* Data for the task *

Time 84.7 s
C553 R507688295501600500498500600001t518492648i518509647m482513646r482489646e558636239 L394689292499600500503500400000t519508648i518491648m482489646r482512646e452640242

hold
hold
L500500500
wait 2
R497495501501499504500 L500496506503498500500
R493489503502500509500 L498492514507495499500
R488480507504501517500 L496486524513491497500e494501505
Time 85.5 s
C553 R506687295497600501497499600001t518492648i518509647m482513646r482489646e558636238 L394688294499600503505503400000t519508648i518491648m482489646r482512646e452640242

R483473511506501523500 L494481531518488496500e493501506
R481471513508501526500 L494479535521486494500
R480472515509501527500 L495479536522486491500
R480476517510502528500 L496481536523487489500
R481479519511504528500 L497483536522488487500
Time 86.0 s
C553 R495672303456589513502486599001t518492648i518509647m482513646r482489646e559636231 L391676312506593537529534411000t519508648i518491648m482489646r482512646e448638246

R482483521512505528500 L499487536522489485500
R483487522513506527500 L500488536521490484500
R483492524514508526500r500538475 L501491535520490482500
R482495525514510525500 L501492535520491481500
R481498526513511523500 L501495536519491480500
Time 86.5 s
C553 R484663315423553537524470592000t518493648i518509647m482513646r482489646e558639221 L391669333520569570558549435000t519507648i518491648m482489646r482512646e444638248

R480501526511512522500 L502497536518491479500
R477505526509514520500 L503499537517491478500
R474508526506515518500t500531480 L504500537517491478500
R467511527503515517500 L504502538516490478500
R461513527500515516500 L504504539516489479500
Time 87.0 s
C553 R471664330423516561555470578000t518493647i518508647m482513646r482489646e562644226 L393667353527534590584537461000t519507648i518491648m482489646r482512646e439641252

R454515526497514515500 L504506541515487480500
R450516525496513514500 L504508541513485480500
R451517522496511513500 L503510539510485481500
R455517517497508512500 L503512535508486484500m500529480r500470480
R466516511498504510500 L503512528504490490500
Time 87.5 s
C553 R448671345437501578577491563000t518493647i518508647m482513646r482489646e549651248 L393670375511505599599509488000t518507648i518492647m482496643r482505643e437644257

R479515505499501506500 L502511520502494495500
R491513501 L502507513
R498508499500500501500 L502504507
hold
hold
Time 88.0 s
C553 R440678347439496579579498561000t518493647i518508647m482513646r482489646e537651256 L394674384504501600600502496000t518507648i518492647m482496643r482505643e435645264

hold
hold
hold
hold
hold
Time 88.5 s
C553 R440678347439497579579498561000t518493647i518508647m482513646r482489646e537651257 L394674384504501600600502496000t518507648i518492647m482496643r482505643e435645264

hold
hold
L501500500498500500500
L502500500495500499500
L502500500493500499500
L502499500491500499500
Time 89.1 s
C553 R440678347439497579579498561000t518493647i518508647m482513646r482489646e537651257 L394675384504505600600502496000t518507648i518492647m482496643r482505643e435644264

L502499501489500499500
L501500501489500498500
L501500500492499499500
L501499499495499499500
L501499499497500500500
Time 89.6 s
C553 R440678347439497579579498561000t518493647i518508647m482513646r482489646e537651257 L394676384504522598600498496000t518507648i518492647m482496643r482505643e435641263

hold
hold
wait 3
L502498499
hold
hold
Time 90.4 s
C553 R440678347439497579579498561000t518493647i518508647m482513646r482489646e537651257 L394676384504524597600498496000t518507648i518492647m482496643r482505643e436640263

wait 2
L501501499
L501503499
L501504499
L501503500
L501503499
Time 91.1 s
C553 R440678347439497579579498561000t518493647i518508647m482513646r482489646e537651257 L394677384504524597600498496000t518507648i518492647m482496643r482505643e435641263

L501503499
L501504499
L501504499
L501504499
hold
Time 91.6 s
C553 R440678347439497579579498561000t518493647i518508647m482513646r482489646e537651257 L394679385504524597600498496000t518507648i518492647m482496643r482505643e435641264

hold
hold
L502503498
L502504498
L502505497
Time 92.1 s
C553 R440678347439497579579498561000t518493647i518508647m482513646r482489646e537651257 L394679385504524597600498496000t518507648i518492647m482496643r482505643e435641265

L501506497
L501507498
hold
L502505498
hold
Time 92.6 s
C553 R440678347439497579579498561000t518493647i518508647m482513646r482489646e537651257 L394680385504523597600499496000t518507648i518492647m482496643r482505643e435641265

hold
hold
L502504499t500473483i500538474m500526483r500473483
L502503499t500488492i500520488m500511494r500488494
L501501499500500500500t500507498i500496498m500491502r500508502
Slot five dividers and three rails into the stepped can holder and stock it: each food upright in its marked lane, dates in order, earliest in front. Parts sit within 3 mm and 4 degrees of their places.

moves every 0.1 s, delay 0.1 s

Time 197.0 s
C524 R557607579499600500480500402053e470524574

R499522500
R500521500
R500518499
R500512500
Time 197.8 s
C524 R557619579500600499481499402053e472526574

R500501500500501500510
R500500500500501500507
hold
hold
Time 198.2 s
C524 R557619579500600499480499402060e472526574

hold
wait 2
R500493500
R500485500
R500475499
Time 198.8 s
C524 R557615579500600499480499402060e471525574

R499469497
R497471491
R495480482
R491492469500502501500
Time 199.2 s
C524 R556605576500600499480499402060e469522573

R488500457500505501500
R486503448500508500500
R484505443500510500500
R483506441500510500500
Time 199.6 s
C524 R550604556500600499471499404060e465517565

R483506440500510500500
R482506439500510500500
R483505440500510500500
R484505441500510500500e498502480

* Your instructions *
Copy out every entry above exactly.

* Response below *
Time 84.7 s
C553 R507688295501600500498500600001t518492648i518509647m482513646r482489646e558636239 L394689292499600500503500400000t519508648i518491648m482489646r482512646e452640242

hold
hold
L500500500
wait 2
R497495501501499504500 L500496506503498500500
R493489503502500509500 L498492514507495499500
R488480507504501517500 L496486524513491497500e494501505
Time 85.5 s
C553 R506687295497600501497499600001t518492648i518509647m482513646r482489646e558636238 L394688294499600503505503400000t519508648i518491648m482489646r482512646e452640242

R483473511506501523500 L494481531518488496500e493501506
R481471513508501526500 L494479535521486494500
R480472515509501527500 L495479536522486491500
R480476517510502528500 L496481536523487489500
R481479519511504528500 L497483536522488487500
Time 86.0 s
C553 R495672303456589513502486599001t518492648i518509647m482513646r482489646e559636231 L391676312506593537529534411000t519508648i518491648m482489646r482512646e448638246

R482483521512505528500 L499487536522489485500
R483487522513506527500 L500488536521490484500
R483492524514508526500r500538475 L501491535520490482500
R482495525514510525500 L501492535520491481500
R481498526513511523500 L501495536519491480500
Time 86.5 s
C553 R484663315423553537524470592000t518493648i518509647m482513646r482489646e558639221 L391669333520569570558549435000t519507648i518491648m482489646r482512646e444638248

R480501526511512522500 L502497536518491479500
R477505526509514520500 L503499537517491478500
R474508526506515518500t500531480 L504500537517491478500
R467511527503515517500 L504502538516490478500
R461513527500515516500 L504504539516489479500
Time 87.0 s
C553 R471664330423516561555470578000t518493647i518508647m482513646r482489646e562644226 L393667353527534590584537461000t519507648i518491648m482489646r482512646e439641252

R454515526497514515500 L504506541515487480500
R450516525496513514500 L504508541513485480500
R451517522496511513500 L503510539510485481500
R455517517497508512500 L503512535508486484500m500529480r500470480
R466516511498504510500 L503512528504490490500
Time 87.5 s
C553 R448671345437501578577491563000t518493647i518508647m482513646r482489646e549651248 L393670375511505599599509488000t518507648i518492647m482496643r482505643e437644257

R479515505499501506500 L502511520502494495500
R491513501 L502507513
R498508499500500501500 L502504507
hold
hold
Time 88.0 s
C553 R440678347439496579579498561000t518493647i518508647m482513646r482489646e537651256 L394674384504501600600502496000t518507648i518492647m482496643r482505643e435645264

hold
hold
hold
hold
hold
Time 88.5 s
C553 R440678347439497579579498561000t518493647i518508647m482513646r482489646e537651257 L394674384504501600600502496000t518507648i518492647m482496643r482505643e435645264

hold
hold
L501500500498500500500
L502500500495500499500
L502500500493500499500
L502499500491500499500
Time 89.1 s
C553 R440678347439497579579498561000t518493647i518508647m482513646r482489646e537651257 L394675384504505600600502496000t518507648i518492647m482496643r482505643e435644264

L502499501489500499500
L501500501489500498500
L501500500492499499500
L501499499495499499500
L501499499497500500500
Time 89.6 s
C553 R440678347439497579579498561000t518493647i518508647m482513646r482489646e537651257 L394676384504522598600498496000t518507648i518492647m482496643r482505643e435641263

hold
hold
wait 3
L502498499
hold
hold
Time 90.4 s
C553 R440678347439497579579498561000t518493647i518508647m482513646r482489646e537651257 L394676384504524597600498496000t518507648i518492647m482496643r482505643e436640263

wait 2
L501501499
L501503499
L501504499
L501503500
L501503499
Time 91.1 s
C553 R440678347439497579579498561000t518493647i518508647m482513646r482489646e537651257 L394677384504524597600498496000t518507648i518492647m482496643r482505643e435641263

L501503499
L501504499
L501504499
L501504499
hold
Time 91.6 s
C553 R440678347439497579579498561000t518493647i518508647m482513646r482489646e537651257 L394679385504524597600498496000t518507648i518492647m482496643r482505643e435641264

hold
hold
L502503498
L502504498
L502505497
Time 92.1 s
C553 R440678347439497579579498561000t518493647i518508647m482513646r482489646e537651257 L394679385504524597600498496000t518507648i518492647m482496643r482505643e435641265

L501506497
L501507498
hold
L502505498
hold
Time 92.6 s
C553 R440678347439497579579498561000t518493647i518508647m482513646r482489646e537651257 L394680385504523597600499496000t518507648i518492647m482496643r482505643e435641265

hold
hold
L502504499t500473483i500538474m500526483r500473483
L502503499t500488492i500520488m500511494r500488494
L501501499500500500500t500507498i500496498m500491502r500508502
Slot five dividers and three rails into the stepped can holder and stock it: each food upright in its marked lane, dates in order, earliest in front. Parts sit within 3 mm and 4 degrees of their places.

moves every 0.1 s, delay 0.1 s

Time 197.0 s
C524 R557607579499600500480500402053e470524574

R499522500
R500521500
R500518499
R500512500
Time 197.8 s
C524 R557619579500600499481499402053e472526574

R500501500500501500510
R500500500500501500507
hold
hold
Time 198.2 s
C524 R557619579500600499480499402060e472526574

hold
wait 2
R500493500
R500485500
R500475499
Time 198.8 s
C524 R557615579500600499480499402060e471525574

R499469497
R497471491
R495480482
R491492469500502501500
Time 199.2 s
C524 R556605576500600499480499402060e469522573

R488500457500505501500
R486503448500508500500
R484505443500510500500
R483506441500510500500
Time 199.6 s
C524 R550604556500600499471499404060e465517565

R483506440500510500500
R482506439500510500500
R483505440500510500500
R484505441500510500500e498502480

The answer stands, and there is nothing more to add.